My Butt Period, Menstration not Punctuation

Thursday, July 1, 2010

So I was getting ready for an intense workout at the gym with a personal trainer when I thought I had better have a pre-lift dump. Like all my shits, this was a doozy. After twenty or so minutes of straining and pushing I knew what it was like to give birth started to wipe. Wanting to make sure I was really clean before my workout, I went to town with some baby wipes and Tucks on my poor asshole. I finished with an overly aggressive round of wiping, pulled up my white (I know you can see where this is going but trust me, stick with it) gym shorts and headed out the door.

I met the trainer and we got started. I was working up a good sweat but things below the mason dixon line just didn't feel "fresh". I made it through the hard parts of the workout and the trainer and I got out some yoga mats for stretching and some ab work.
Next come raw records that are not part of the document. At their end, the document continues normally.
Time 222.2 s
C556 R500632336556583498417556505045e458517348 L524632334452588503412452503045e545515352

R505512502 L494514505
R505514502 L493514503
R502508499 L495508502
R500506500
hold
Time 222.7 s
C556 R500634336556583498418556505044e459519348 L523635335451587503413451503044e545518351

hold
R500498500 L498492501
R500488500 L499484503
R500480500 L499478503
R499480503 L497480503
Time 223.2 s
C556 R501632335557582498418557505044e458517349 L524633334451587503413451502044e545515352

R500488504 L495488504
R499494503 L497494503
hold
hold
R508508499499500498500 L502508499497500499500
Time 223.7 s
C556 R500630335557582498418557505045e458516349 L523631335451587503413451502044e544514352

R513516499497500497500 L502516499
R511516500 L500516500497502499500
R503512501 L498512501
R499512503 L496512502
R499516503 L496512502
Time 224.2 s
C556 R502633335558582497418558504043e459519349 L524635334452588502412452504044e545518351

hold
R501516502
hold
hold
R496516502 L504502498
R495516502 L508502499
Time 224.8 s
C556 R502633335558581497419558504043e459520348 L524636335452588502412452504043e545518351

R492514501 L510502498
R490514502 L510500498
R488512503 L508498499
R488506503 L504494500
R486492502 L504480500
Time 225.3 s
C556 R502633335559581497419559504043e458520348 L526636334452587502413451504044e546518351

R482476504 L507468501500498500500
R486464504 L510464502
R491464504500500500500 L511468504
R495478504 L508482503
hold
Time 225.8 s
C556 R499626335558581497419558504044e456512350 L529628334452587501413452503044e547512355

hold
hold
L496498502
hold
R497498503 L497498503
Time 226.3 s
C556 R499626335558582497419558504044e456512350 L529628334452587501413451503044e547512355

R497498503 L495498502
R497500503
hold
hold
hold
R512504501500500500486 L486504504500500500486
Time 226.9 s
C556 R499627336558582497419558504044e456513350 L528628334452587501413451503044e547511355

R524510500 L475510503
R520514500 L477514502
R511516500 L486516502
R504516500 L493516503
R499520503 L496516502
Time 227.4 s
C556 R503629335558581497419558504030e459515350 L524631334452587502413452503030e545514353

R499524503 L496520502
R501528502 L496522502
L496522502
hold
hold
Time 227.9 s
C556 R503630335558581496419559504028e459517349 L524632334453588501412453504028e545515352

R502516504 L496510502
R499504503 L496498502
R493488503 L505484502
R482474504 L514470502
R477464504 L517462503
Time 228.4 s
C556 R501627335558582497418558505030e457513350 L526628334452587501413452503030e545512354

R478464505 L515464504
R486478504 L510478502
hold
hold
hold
The trainer started by stretching out my hamstrings by having me lie on my back while he pushed my legs toward my head (Can you feel the homoeroticisim? I did.) He stopped pushing (Don't stop) and asked, "Is everything ok?". "A bit sore, but I'm fine" I replied, not wanting him to know I was fucking beat. Looking a cross between puzzled and sick he said, "I think we are done for the day." Tired as I was I wasn't going to complain.

As I walked out of the gym I noticed two girls eying me from the treadmills. "They must be noticing the effects of my workout" I thought to myself as I gave them a smile. I then noticed a few other people looking and a few now pointing. Starting to feel a little less confident I hurried out of the gym.

When I got home I went into the bathroom to take a shower. After pulling off my shorts I looked in horror at what I saw. My boxers and gym shorts were soaked with blood. Now I have had some blood after a round of aggressive wiping before, but never enough to soak my shorts. As I stared at the abortion that was my rectal bleeding I started to understand what all the looks at the gym and the abrupt ending to my personal training were for. Everyone could see my bloody asshole. Shit, they probably thought my trainer had really "tore me up". I could only imagine the two girls on the treadmills pointing out to each other my growing blood stain and then me confidently throwing back a smile. Fuck!

Now I have been embarrassed in my life, but the realization of what had just happened was a bit much for even me. I would need to start looking for a new gym and new trainer. I just feel kind of bad for the next schmuck who used the yoga mat I had been on. I hope they like hepatitis.